Background: The Chilean Ministry of Health has been using standards for nutritional evaluation and weight gain recommendations during pregnancy in the last 25 years. In the meantime new standards have been developed. Aim: To study the combined influence of preconception maternal nutritional status and gestational weight gain, using new standards to classify those parameters, on perinatal outcomes. Material and Methods: A cohort of 11,465 healthy pregnant women was prospectively followed until term. Their pregestational nutritional status was classified using the body mass index cut-offs in use in the United States (USA). Their gestational weight gain was classified using categories proposed in a Danish study. Perinatal outcomes included were risky birth weight, i.e. < 3000 g and ≥4000 g, and cesarean delivery. Relative risks for those perinatal outcomes were calculated for all combined categories of pregestational nutritional status and gestational weight gain.

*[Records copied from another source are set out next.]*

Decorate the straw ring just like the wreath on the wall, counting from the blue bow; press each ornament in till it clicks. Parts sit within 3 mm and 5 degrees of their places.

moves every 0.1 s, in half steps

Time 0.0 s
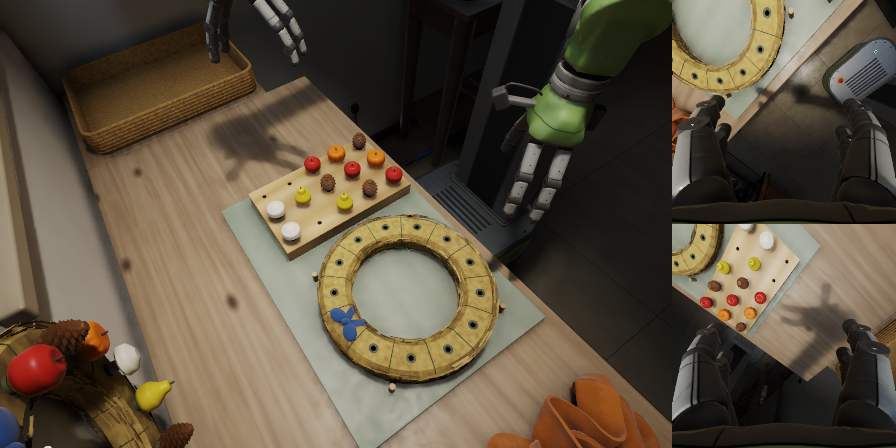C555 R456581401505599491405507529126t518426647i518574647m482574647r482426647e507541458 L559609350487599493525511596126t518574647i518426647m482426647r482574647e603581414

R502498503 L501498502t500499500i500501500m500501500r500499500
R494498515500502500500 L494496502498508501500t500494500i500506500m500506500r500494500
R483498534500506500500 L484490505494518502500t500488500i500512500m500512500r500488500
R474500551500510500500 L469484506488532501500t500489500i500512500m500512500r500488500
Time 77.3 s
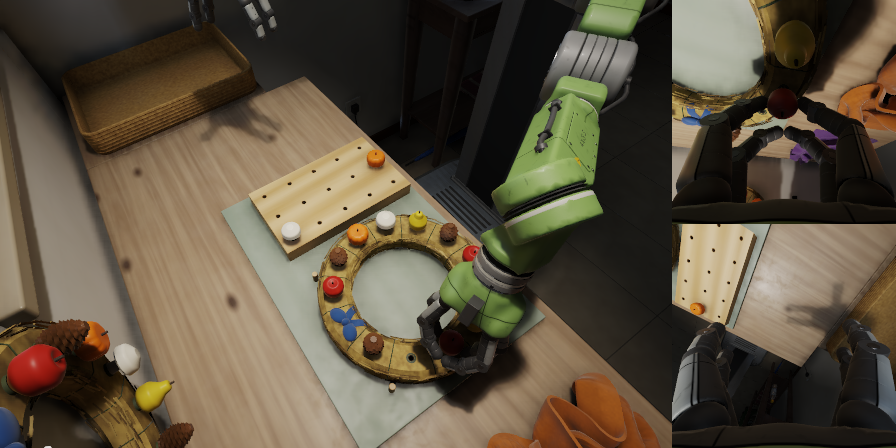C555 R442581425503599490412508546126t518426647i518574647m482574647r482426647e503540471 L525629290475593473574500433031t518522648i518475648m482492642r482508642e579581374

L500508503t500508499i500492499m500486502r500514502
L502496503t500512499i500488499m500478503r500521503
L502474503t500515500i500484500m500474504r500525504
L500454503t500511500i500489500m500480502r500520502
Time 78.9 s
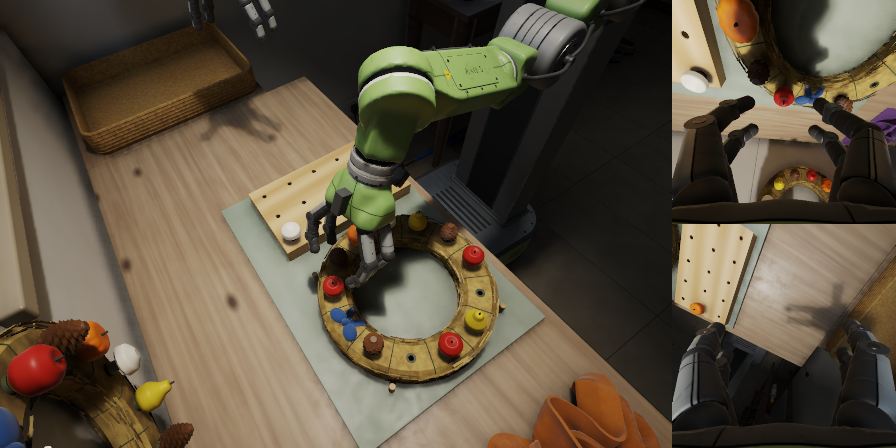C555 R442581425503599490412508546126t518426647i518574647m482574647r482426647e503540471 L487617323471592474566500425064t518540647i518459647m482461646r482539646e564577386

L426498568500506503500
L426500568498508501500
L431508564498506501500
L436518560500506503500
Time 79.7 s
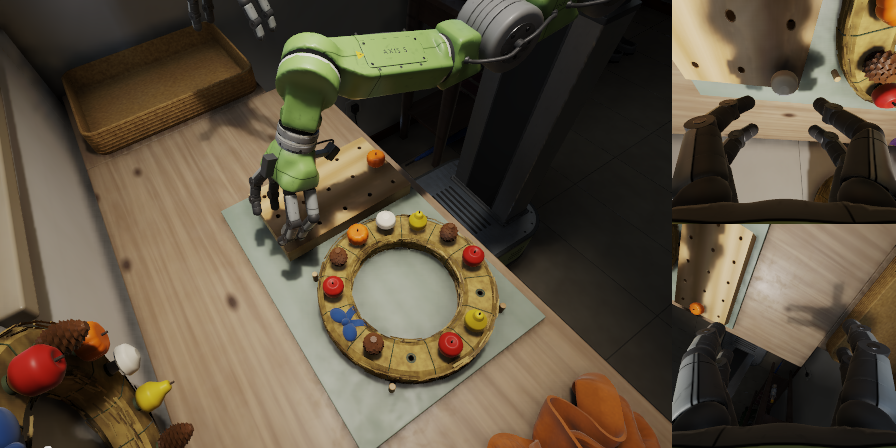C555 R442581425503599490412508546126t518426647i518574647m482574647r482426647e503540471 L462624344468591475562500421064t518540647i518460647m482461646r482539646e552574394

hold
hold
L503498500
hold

Results: Relative risks of almost all gestational weight gain results were statistically significant for women having a normal pre-gestational nutritional status meanwhile all of them were not significant for underweight women. Overweight and obese women had similar relative risks values as normal women. However, many of them were not significant, especially in obese women. Conclusions: There is an independent and combined influence of preconception nutritional status and gestational weight gain on perinatal outcomes, when using standards to classify those parameters developed in the USA and Denmark, respectively.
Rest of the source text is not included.